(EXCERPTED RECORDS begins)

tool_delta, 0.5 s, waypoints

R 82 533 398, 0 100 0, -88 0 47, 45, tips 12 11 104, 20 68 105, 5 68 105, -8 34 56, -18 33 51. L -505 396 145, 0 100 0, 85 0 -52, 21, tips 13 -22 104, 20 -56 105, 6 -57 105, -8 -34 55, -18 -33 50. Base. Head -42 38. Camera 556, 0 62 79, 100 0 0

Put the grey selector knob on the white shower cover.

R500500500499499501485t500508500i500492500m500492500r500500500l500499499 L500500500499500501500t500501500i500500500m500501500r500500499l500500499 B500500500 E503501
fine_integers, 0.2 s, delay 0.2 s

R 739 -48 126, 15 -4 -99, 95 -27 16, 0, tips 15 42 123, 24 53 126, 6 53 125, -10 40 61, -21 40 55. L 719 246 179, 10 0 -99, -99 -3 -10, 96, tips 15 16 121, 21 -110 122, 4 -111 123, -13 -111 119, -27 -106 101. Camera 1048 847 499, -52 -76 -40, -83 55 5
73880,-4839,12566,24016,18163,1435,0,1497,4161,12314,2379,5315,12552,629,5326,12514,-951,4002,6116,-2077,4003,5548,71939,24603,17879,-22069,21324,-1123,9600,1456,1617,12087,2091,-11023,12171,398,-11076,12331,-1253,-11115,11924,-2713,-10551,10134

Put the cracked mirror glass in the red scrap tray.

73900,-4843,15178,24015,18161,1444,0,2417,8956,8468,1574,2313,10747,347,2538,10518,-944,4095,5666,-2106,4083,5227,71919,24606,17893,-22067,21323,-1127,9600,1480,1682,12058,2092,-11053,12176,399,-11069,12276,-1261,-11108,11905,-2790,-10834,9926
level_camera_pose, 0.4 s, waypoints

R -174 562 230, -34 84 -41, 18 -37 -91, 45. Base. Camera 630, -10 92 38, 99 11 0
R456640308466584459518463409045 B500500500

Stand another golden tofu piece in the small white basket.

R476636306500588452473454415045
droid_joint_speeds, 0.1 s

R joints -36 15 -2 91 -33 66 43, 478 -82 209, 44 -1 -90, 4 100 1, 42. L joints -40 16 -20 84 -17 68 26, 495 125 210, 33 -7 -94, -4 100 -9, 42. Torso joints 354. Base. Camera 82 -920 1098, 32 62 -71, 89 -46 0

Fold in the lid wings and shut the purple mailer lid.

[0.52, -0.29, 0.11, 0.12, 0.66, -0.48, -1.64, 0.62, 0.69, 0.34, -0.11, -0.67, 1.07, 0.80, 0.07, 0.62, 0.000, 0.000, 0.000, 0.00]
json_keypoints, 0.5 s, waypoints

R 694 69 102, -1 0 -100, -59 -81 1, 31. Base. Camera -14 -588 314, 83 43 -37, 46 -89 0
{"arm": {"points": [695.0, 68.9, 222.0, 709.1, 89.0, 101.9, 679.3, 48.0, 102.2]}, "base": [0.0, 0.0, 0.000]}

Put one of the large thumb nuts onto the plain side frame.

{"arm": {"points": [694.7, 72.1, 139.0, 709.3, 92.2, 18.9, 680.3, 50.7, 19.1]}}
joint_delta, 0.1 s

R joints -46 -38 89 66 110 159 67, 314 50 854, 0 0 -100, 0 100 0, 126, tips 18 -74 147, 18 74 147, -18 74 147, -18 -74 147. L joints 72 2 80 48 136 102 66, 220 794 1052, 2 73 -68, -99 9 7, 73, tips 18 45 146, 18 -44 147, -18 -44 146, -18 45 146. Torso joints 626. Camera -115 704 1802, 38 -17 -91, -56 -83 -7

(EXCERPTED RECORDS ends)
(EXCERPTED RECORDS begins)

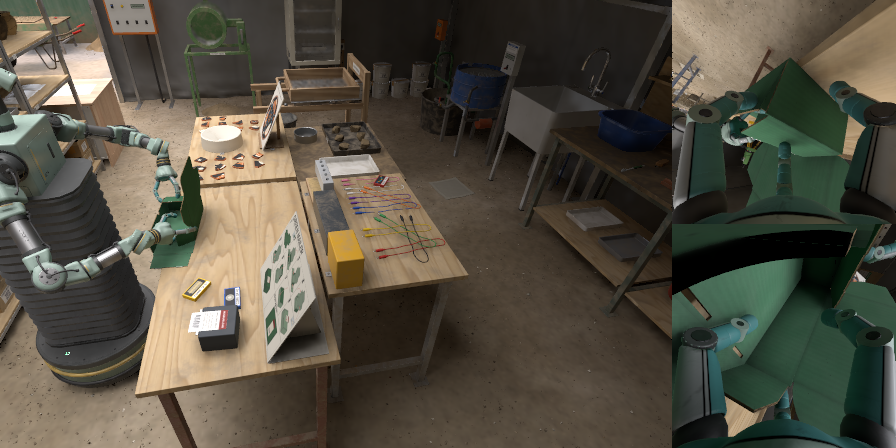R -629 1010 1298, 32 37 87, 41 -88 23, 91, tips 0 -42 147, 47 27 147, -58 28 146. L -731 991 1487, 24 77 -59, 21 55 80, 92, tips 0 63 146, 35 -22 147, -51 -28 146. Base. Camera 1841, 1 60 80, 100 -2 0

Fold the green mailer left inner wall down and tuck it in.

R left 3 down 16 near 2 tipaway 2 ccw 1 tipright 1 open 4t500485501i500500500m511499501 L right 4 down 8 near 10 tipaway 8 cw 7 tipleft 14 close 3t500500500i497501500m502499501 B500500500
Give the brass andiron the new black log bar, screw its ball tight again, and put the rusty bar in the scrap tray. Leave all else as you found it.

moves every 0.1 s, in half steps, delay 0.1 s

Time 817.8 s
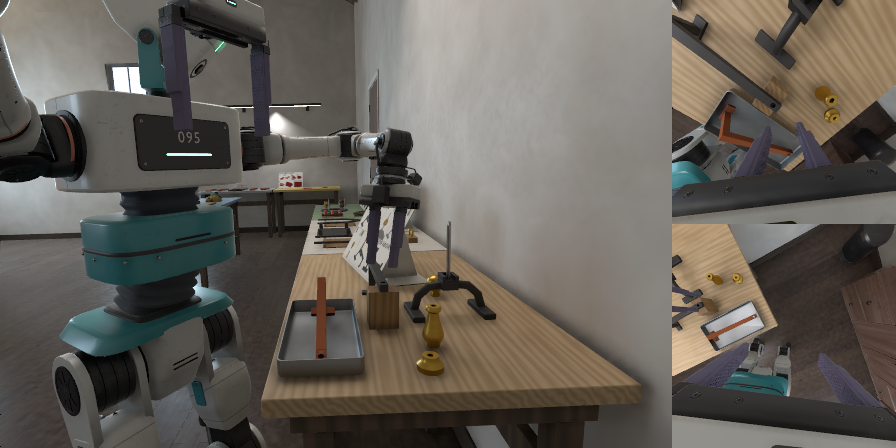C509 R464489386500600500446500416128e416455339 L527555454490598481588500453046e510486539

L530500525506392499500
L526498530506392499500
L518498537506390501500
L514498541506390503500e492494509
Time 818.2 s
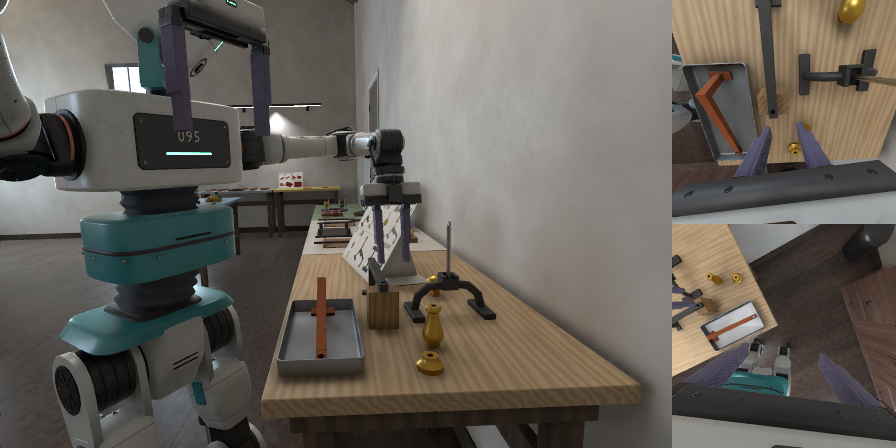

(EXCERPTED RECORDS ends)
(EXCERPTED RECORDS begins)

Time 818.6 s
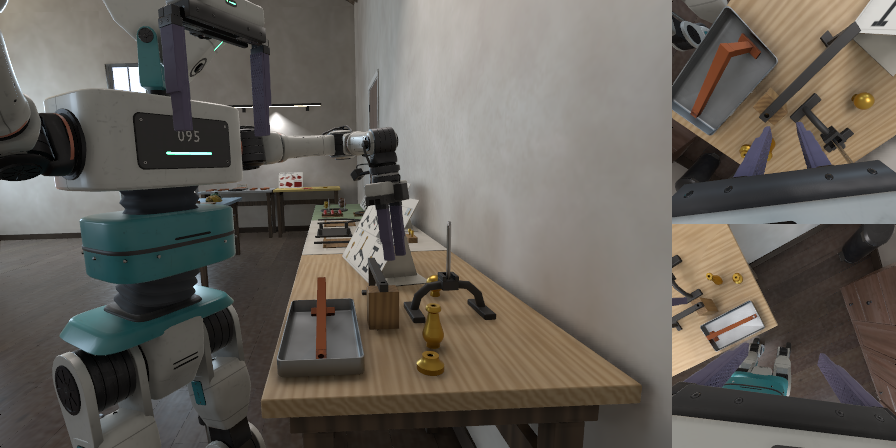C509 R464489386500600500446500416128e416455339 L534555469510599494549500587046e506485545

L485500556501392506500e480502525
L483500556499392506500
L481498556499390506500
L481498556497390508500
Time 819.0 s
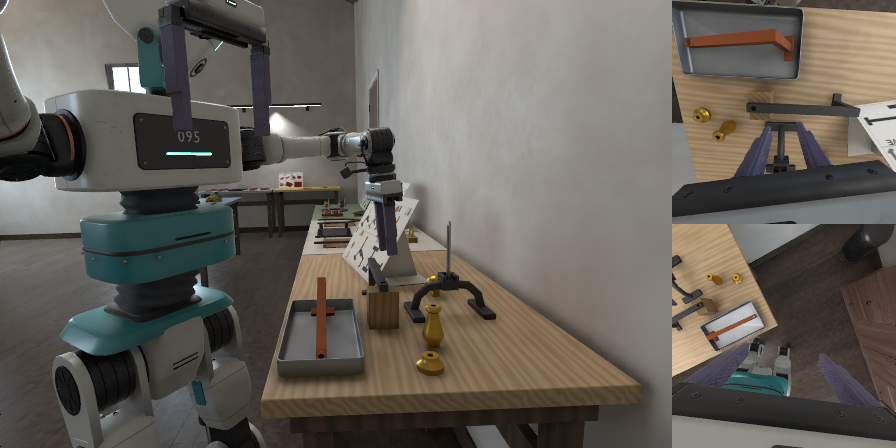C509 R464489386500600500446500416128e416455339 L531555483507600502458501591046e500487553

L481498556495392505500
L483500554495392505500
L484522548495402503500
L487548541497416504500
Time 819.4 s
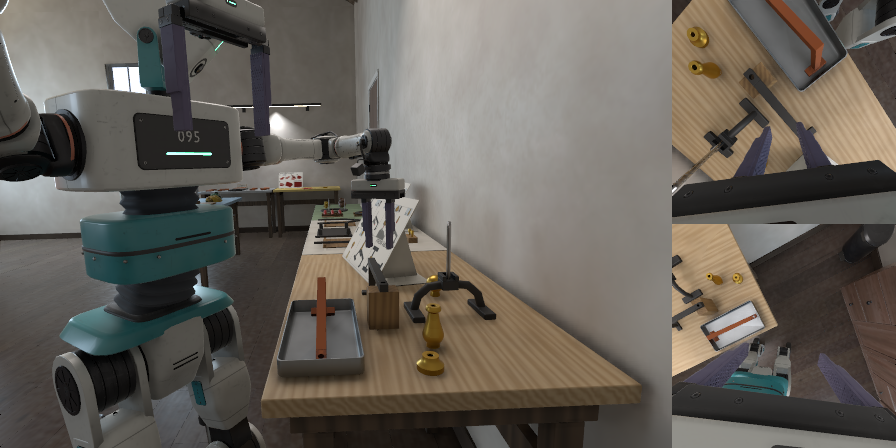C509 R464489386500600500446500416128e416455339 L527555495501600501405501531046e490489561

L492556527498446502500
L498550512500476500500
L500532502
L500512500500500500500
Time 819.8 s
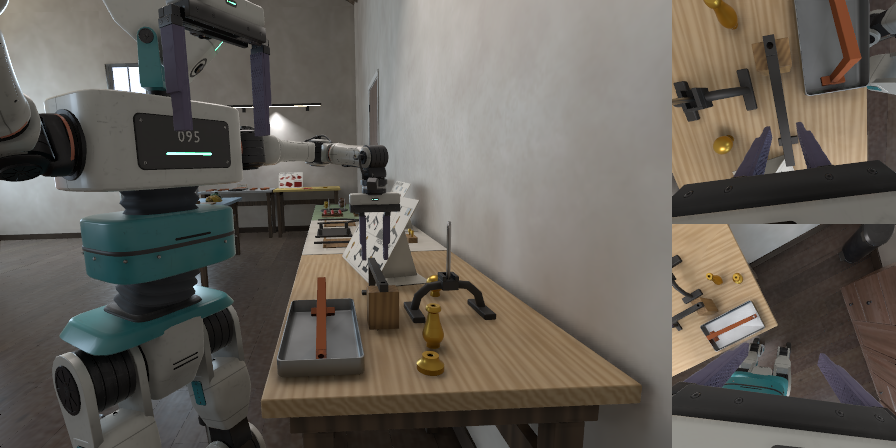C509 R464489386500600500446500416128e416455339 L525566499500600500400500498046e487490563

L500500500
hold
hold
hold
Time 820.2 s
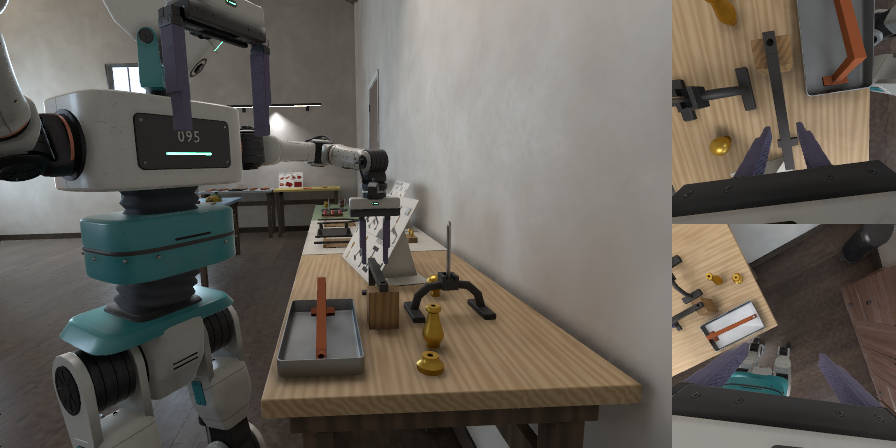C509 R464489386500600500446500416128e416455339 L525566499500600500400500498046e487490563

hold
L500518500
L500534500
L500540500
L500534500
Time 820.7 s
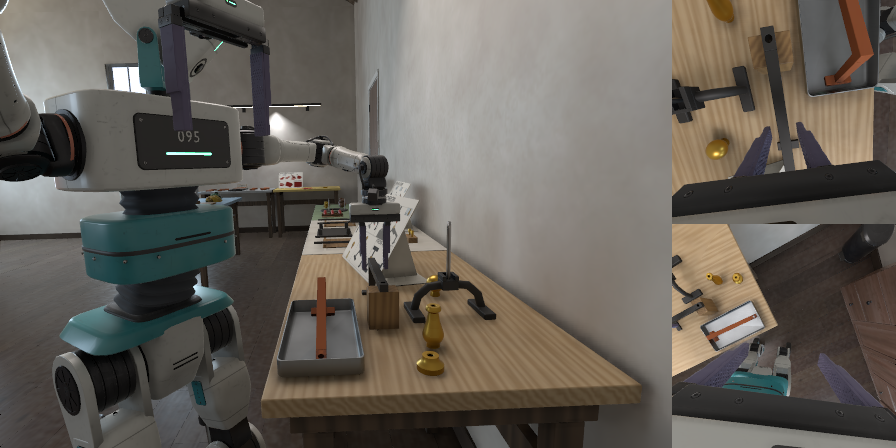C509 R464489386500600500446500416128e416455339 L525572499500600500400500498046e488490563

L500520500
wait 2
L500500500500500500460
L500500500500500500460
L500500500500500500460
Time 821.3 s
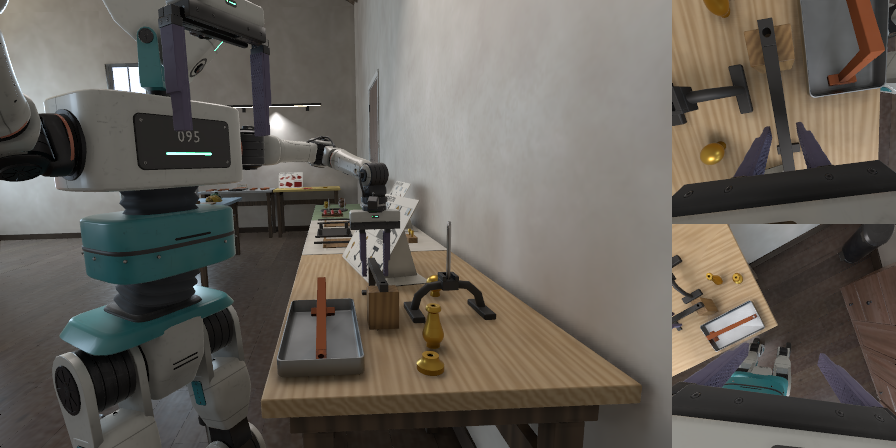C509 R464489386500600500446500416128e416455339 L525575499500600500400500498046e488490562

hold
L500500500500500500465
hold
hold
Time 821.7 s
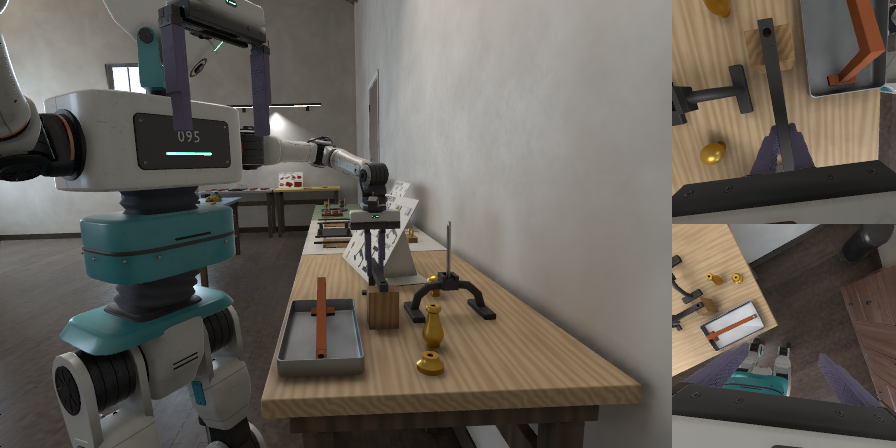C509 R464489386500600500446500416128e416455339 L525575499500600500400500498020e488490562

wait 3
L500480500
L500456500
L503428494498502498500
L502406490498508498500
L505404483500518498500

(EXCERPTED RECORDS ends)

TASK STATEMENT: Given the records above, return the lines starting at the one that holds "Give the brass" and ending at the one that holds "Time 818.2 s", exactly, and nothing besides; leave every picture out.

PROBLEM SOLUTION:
Give the brass andiron the new black log bar, screw its ball tight again, and put the rusty bar in the scrap tray. Leave all else as you found it.

moves every 0.1 s, in half steps, delay 0.1 s

Time 817.8 s
C509 R464489386500600500446500416128e416455339 L527555454490598481588500453046e510486539

L530500525506392499500
L526498530506392499500
L518498537506390501500
L514498541506390503500e492494509
Time 818.2 s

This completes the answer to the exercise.